The post Afghanistan Department of Defense has been busy promoting pronoun education5 and separating veterans for covid vaccine noncompliance (70% of whom received General Discharges)6. Morale is so low that US military is failing miserable to achieve its recruiting goals. 28 July 2022 saw Democrats take advantage of veterans by adding on $400 Billion in spending to a veteran benefit bill and politicizing the plight of veterans when the GOP blocked it and demanded a clean bill. Looking back, President Biden’s State of the Union address that called for veteran health benefits for toxic chemical injuries appears just to have been a ruse to fool America into more reckless spending.
Despite the best efforts of US military flag officers and politicians, the scars of the war will never be forgotten by those that truly matter. The sacrifice of the living and the dead was very real. Failed leaders such GEN Milley need to be remembered alongside traitors such as Benedict Arnold for their treachery and selfishness. While Afghanistan may have ultimately been ‘unwinnable,’ and missteps were made by both political parties, the manner in which the US ended its misadventure is unforgivable. US Voters and historians must never let President Biden and his Democrat supporters off the hook for their transgressions. Worse, the military’s leadership appears to have learned nothing and its senior leaders/advisors are destined to doom American to future disasters. Ironically, it was far left CNN’s own reporter who summed up the disaster best. “If This Isn’t Failure, What Does Failure Look Like Exactly?7”
John Hughes, MD
Emergency Physician
USMA Class of 1996 (#1 graduate)
3rd Generation West Pointer
4 combat tours of duty in Iraq and Afghanistan
1 www.army.mil/leaders/csa/readinglist as of 4 AUG 2022.
2 Jones, Seth. In the Graveyard of Empires. WW Norton & Company. 2009.
3 Cook, John. Afghanistan. The Perfect Failure. Xlibris Corporation. 2012.
4 Ledwidge, Frank. Losing Small Wars. Yale University Press. 2011.

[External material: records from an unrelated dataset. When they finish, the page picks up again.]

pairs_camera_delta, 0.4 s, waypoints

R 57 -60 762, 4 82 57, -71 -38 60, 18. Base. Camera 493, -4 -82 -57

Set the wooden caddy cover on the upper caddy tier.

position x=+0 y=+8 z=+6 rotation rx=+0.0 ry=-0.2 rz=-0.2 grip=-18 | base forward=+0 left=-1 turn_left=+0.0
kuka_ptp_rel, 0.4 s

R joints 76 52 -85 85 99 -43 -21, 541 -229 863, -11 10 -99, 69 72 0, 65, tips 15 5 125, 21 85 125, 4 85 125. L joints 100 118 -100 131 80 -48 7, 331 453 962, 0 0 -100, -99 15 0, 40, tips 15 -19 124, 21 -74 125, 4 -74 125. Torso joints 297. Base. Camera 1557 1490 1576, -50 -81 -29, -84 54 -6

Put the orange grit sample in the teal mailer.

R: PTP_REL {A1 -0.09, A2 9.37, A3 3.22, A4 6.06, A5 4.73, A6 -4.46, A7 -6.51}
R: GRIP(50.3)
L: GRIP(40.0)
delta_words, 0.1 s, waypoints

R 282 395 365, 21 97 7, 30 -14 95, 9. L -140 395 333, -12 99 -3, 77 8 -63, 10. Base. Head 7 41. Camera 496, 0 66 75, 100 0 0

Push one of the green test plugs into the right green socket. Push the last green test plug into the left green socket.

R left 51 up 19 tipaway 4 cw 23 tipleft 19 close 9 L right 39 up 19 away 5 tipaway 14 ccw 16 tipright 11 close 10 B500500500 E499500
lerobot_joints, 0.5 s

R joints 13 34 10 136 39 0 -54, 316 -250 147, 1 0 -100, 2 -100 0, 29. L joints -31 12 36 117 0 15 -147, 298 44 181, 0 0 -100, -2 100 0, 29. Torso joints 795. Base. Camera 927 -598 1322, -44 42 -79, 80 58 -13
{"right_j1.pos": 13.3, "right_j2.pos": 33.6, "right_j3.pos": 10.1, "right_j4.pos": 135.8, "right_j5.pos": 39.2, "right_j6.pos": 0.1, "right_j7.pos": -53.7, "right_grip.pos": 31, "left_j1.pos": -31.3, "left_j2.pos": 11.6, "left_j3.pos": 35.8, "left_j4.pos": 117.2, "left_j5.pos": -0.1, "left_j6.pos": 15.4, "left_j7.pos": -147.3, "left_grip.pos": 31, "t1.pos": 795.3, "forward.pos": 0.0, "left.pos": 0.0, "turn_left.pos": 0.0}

5 Sicard, Sarah. “Where each military branch stands on pronoun use in signature blocks.” Militarytimes.com 7 Jan 2022;
6 Myers, Meghann, et al. “The vast majority of troops kicked out for vaccine refusal received general discharges.” Militarytimes.com 27 Apr 2022,
7 Joyella, Mark. “CNN’s Clarise Ward in Afghanistan: ‘If This Isn’t Failure, What Does Failure Look Like Exactly?’” Forbes.com 19 AUG 2021.